Всю рухлядь, сундуки с добром, иконы, доставшиеся еще от кузнеца Кузьмы, воспитавшего Архипа, платки, ткани, хозяйские и кузнечные инструменты, скотину и птицу — все Архип оставлял новым хозяевам. Он лишь собрал оставшиеся деньги, дабы похоронить жену и дабы при случае на яме поменять коня, да взял татарскую саблю, добытую под Казанью. Деньги упрятал в зипун, саблю уложил в дровни, поближе к передку, присыпал сеном. Перед тем как выйти, перекрестился у образов, оглядел еще раз свой дом и вышел, поклонился порогу и навсегда оставив его в прошлом. Запряженный в дровни конь стоял во дворе, один из сыновей Ильи держал его под уздцы. Гроб уже присыпало снежным одеялом.
— Может, не поедешь, дядюшка Архип? — спросил отрок, когда Архип отворил ворота. — Снег сильный, заметет… Волков тьма в округе.
— На все воля Божья, — ответил Архип и подошел к дровням. Стряхнул снег с крышки гроба и, наклонившись над ним, прошептал:
— Сейчас уже поедем, милушка моя, к доченьке, как ты и просила.
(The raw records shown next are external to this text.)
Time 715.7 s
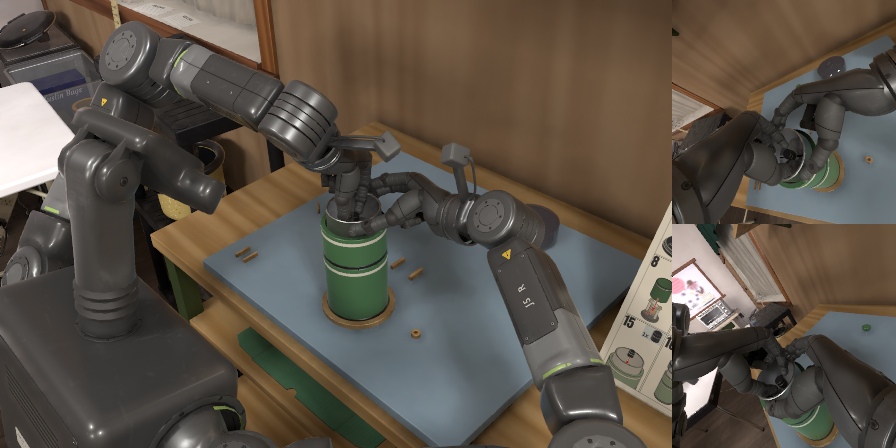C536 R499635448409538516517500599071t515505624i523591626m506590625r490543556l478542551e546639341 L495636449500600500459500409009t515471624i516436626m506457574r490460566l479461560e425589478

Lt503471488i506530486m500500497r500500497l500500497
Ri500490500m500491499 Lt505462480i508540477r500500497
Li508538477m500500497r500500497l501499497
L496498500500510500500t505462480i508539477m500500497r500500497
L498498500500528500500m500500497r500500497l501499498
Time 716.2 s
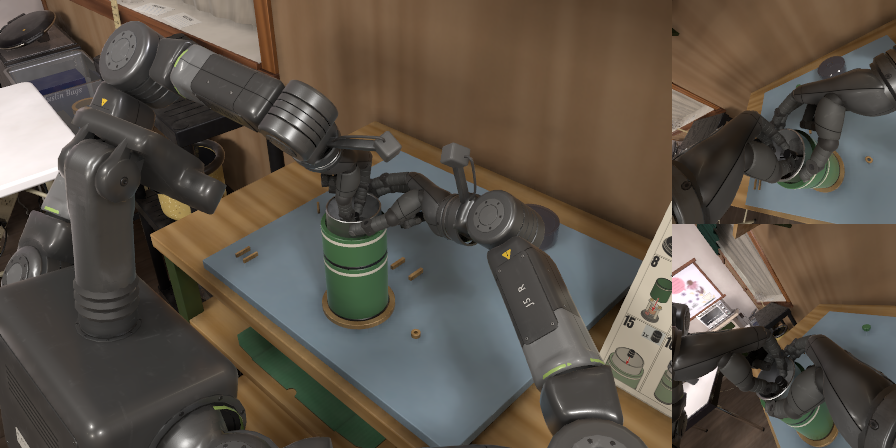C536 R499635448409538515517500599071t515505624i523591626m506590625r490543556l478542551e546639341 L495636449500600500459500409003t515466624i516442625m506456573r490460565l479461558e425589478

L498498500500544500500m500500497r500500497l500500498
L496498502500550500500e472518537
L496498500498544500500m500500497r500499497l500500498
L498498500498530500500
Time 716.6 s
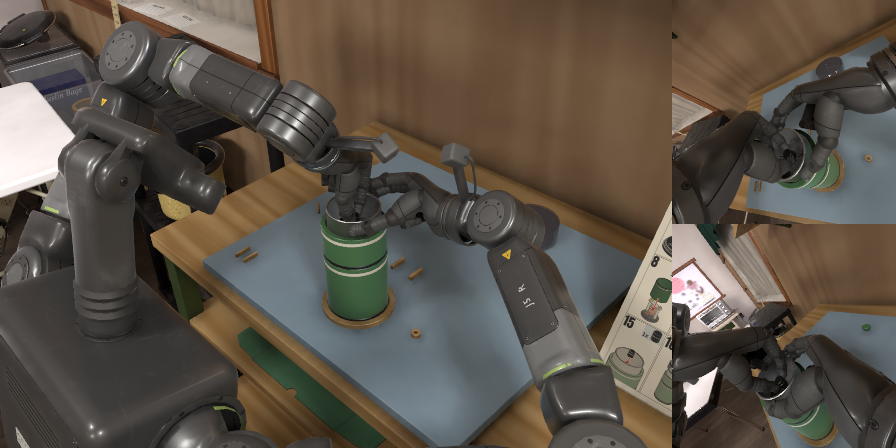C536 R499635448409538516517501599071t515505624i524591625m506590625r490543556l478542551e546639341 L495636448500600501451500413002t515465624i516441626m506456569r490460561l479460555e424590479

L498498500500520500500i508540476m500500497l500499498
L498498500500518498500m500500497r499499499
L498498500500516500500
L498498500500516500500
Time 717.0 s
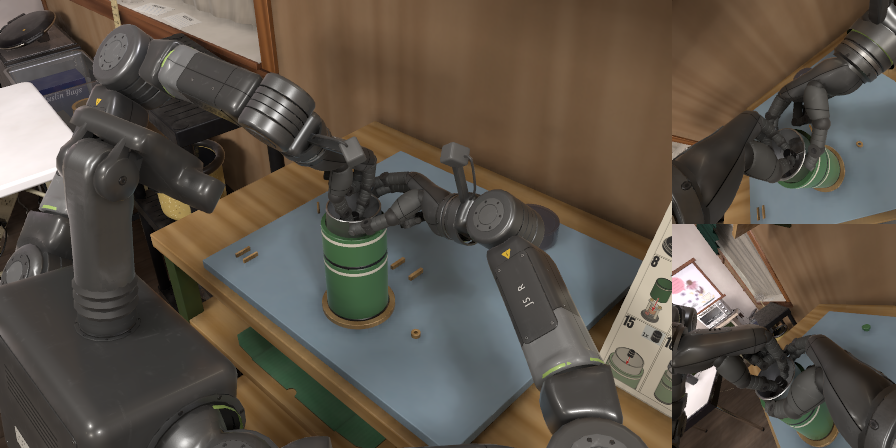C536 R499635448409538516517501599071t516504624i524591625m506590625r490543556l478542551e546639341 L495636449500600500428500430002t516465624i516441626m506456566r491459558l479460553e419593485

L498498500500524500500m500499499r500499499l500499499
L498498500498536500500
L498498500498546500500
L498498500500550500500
Сейчас…
Матрена выбежала, неся за собой узелок со снедью, отдала его Архипу.
— Как же так, и не похороним любушку нашу, — всхлипнув, проговорила Матрена. Она подошла к дровням, приложилась лбом к крышке гроба, прощаясь с Белянкой. Архипу же молвила на прощание, утирая слезы:
— Прощай! Да хранит тебя Бог! — И перекрестила.
Свистнув, Архип стеганул коня, и тот, всхрапнув, потащил сани по непротоптанному еще снегу. Архип погонял его все быстрее и быстрее, силясь поскорее уйти от своего прошлого. И не обернулся ни разу.
Глава 17
Неизбежность нового похода Батория на Россию была очевидна. Полгода Иоанн и его советники готовились к войне: в пограничные крепости отправлялись рати, тянулись возы с порохом и провиантом, но все равно гарнизоны были очень малочисленны, ибо те силы, что имела держава тогда, приходилось рассредоточивать в различных направлениях — неизвестно, куда Баторий решит нанести удар. На Западную Двину, на Псков, на Смоленск? К тому же постоянно приходилось держать полки на юге против крымцев и ногайцев, а на севере — против шведов.
В сводах думной палаты гудят голоса — идут споры о предстоящих боевых действиях. Прошлогодние поражения и пугающая военная мощь войска Батория мрачной тенью нависли над всей страной, в том числе и над теми, кто в руках своих держал власть и обязан был эту страну защитить. Иоанн выглядит худо, кажется, постарел еще больше, но он все еще величественно восседает в своем кресле. Рядом, как всегда, царевич Иван, пышущий здоровьем и молодостью, надежда медленно погибающего Русского государства.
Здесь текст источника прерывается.